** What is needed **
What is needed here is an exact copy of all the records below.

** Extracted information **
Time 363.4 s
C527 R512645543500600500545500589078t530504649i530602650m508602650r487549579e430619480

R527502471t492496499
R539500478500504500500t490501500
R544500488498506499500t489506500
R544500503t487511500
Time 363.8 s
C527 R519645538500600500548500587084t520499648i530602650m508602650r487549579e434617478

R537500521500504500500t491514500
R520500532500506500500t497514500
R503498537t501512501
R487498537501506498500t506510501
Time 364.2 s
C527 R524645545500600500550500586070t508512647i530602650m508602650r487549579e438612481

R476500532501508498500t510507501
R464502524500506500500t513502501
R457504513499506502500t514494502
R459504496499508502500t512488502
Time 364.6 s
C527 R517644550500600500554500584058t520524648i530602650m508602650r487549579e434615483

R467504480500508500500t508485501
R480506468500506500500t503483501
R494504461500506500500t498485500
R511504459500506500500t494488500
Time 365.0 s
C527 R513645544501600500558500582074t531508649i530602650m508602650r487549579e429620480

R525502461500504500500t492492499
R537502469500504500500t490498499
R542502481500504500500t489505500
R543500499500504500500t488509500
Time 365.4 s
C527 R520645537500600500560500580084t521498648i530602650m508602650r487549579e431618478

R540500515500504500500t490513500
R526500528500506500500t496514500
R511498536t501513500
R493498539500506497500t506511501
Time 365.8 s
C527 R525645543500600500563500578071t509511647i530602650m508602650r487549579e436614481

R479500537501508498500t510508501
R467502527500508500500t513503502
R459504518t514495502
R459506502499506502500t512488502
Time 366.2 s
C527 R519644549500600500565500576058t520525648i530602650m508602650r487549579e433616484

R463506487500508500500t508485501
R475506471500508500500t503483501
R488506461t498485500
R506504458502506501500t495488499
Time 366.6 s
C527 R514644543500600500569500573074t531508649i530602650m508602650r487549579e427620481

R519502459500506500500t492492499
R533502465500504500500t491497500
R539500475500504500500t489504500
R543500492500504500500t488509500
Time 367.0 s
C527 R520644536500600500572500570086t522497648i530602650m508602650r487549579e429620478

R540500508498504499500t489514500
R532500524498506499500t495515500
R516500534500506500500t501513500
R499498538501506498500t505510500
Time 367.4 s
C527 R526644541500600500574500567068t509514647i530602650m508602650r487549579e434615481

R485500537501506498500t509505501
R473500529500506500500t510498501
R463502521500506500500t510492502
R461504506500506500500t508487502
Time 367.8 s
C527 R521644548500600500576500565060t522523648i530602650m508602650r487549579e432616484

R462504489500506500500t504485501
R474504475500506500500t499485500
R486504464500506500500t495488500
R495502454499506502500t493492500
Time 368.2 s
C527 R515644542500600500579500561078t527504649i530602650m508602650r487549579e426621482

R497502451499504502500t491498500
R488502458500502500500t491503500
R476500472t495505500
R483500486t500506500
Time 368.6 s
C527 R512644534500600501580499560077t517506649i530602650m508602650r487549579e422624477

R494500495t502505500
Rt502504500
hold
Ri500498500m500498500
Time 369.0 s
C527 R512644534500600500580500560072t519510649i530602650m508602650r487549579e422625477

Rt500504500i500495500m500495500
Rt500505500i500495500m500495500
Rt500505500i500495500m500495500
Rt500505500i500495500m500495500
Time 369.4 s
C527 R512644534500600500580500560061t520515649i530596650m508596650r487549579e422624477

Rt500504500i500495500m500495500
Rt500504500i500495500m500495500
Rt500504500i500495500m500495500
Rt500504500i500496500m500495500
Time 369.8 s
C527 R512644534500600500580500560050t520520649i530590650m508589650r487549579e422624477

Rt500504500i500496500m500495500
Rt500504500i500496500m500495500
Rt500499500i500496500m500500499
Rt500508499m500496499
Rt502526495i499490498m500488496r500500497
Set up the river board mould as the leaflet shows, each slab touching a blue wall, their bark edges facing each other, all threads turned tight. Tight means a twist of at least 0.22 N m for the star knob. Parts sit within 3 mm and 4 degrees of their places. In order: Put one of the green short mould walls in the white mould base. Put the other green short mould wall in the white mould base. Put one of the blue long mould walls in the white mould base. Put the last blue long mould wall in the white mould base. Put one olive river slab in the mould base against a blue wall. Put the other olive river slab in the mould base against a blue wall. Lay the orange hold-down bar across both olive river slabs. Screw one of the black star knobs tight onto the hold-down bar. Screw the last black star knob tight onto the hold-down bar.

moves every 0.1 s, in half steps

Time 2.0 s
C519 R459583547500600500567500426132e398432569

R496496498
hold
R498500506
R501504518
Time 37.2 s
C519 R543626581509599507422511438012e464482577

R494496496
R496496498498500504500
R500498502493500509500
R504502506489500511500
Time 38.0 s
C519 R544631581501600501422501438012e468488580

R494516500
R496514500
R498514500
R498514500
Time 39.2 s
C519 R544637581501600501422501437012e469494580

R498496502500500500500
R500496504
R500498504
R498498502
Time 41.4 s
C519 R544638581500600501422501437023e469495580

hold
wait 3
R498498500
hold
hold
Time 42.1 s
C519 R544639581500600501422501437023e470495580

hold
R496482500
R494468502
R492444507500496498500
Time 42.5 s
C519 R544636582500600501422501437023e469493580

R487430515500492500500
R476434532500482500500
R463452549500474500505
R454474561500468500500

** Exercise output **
Time 363.4 s
C527 R512645543500600500545500589078t530504649i530602650m508602650r487549579e430619480

R527502471t492496499
R539500478500504500500t490501500
R544500488498506499500t489506500
R544500503t487511500
Time 363.8 s
C527 R519645538500600500548500587084t520499648i530602650m508602650r487549579e434617478

R537500521500504500500t491514500
R520500532500506500500t497514500
R503498537t501512501
R487498537501506498500t506510501
Time 364.2 s
C527 R524645545500600500550500586070t508512647i530602650m508602650r487549579e438612481

R476500532501508498500t510507501
R464502524500506500500t513502501
R457504513499506502500t514494502
R459504496499508502500t512488502
Time 364.6 s
C527 R517644550500600500554500584058t520524648i530602650m508602650r487549579e434615483

R467504480500508500500t508485501
R480506468500506500500t503483501
R494504461500506500500t498485500
R511504459500506500500t494488500
Time 365.0 s
C527 R513645544501600500558500582074t531508649i530602650m508602650r487549579e429620480

R525502461500504500500t492492499
R537502469500504500500t490498499
R542502481500504500500t489505500
R543500499500504500500t488509500
Time 365.4 s
C527 R520645537500600500560500580084t521498648i530602650m508602650r487549579e431618478

R540500515500504500500t490513500
R526500528500506500500t496514500
R511498536t501513500
R493498539500506497500t506511501
Time 365.8 s
C527 R525645543500600500563500578071t509511647i530602650m508602650r487549579e436614481

R479500537501508498500t510508501
R467502527500508500500t513503502
R459504518t514495502
R459506502499506502500t512488502
Time 366.2 s
C527 R519644549500600500565500576058t520525648i530602650m508602650r487549579e433616484

R463506487500508500500t508485501
R475506471500508500500t503483501
R488506461t498485500
R506504458502506501500t495488499
Time 366.6 s
C527 R514644543500600500569500573074t531508649i530602650m508602650r487549579e427620481

R519502459500506500500t492492499
R533502465500504500500t491497500
R539500475500504500500t489504500
R543500492500504500500t488509500
Time 367.0 s
C527 R520644536500600500572500570086t522497648i530602650m508602650r487549579e429620478

R540500508498504499500t489514500
R532500524498506499500t495515500
R516500534500506500500t501513500
R499498538501506498500t505510500
Time 367.4 s
C527 R526644541500600500574500567068t509514647i530602650m508602650r487549579e434615481

R485500537501506498500t509505501
R473500529500506500500t510498501
R463502521500506500500t510492502
R461504506500506500500t508487502
Time 367.8 s
C527 R521644548500600500576500565060t522523648i530602650m508602650r487549579e432616484

R462504489500506500500t504485501
R474504475500506500500t499485500
R486504464500506500500t495488500
R495502454499506502500t493492500
Time 368.2 s
C527 R515644542500600500579500561078t527504649i530602650m508602650r487549579e426621482

R497502451499504502500t491498500
R488502458500502500500t491503500
R476500472t495505500
R483500486t500506500
Time 368.6 s
C527 R512644534500600501580499560077t517506649i530602650m508602650r487549579e422624477

R494500495t502505500
Rt502504500
hold
Ri500498500m500498500
Time 369.0 s
C527 R512644534500600500580500560072t519510649i530602650m508602650r487549579e422625477

Rt500504500i500495500m500495500
Rt500505500i500495500m500495500
Rt500505500i500495500m500495500
Rt500505500i500495500m500495500
Time 369.4 s
C527 R512644534500600500580500560061t520515649i530596650m508596650r487549579e422624477

Rt500504500i500495500m500495500
Rt500504500i500495500m500495500
Rt500504500i500495500m500495500
Rt500504500i500496500m500495500
Time 369.8 s
C527 R512644534500600500580500560050t520520649i530590650m508589650r487549579e422624477

Rt500504500i500496500m500495500
Rt500504500i500496500m500495500
Rt500499500i500496500m500500499
Rt500508499m500496499
Rt502526495i499490498m500488496r500500497
Set up the river board mould as the leaflet shows, each slab touching a blue wall, their bark edges facing each other, all threads turned tight. Tight means a twist of at least 0.22 N m for the star knob. Parts sit within 3 mm and 4 degrees of their places. In order: Put one of the green short mould walls in the white mould base. Put the other green short mould wall in the white mould base. Put one of the blue long mould walls in the white mould base. Put the last blue long mould wall in the white mould base. Put one olive river slab in the mould base against a blue wall. Put the other olive river slab in the mould base against a blue wall. Lay the orange hold-down bar across both olive river slabs. Screw one of the black star knobs tight onto the hold-down bar. Screw the last black star knob tight onto the hold-down bar.

moves every 0.1 s, in half steps

Time 2.0 s
C519 R459583547500600500567500426132e398432569

R496496498
hold
R498500506
R501504518
Time 37.2 s
C519 R543626581509599507422511438012e464482577

R494496496
R496496498498500504500
R500498502493500509500
R504502506489500511500
Time 38.0 s
C519 R544631581501600501422501438012e468488580

R494516500
R496514500
R498514500
R498514500
Time 39.2 s
C519 R544637581501600501422501437012e469494580

R498496502500500500500
R500496504
R500498504
R498498502
Time 41.4 s
C519 R544638581500600501422501437023e469495580

hold
wait 3
R498498500
hold
hold
Time 42.1 s
C519 R544639581500600501422501437023e470495580

hold
R496482500
R494468502
R492444507500496498500
Time 42.5 s
C519 R544636582500600501422501437023e469493580

R487430515500492500500
R476434532500482500500
R463452549500474500505
R454474561500468500500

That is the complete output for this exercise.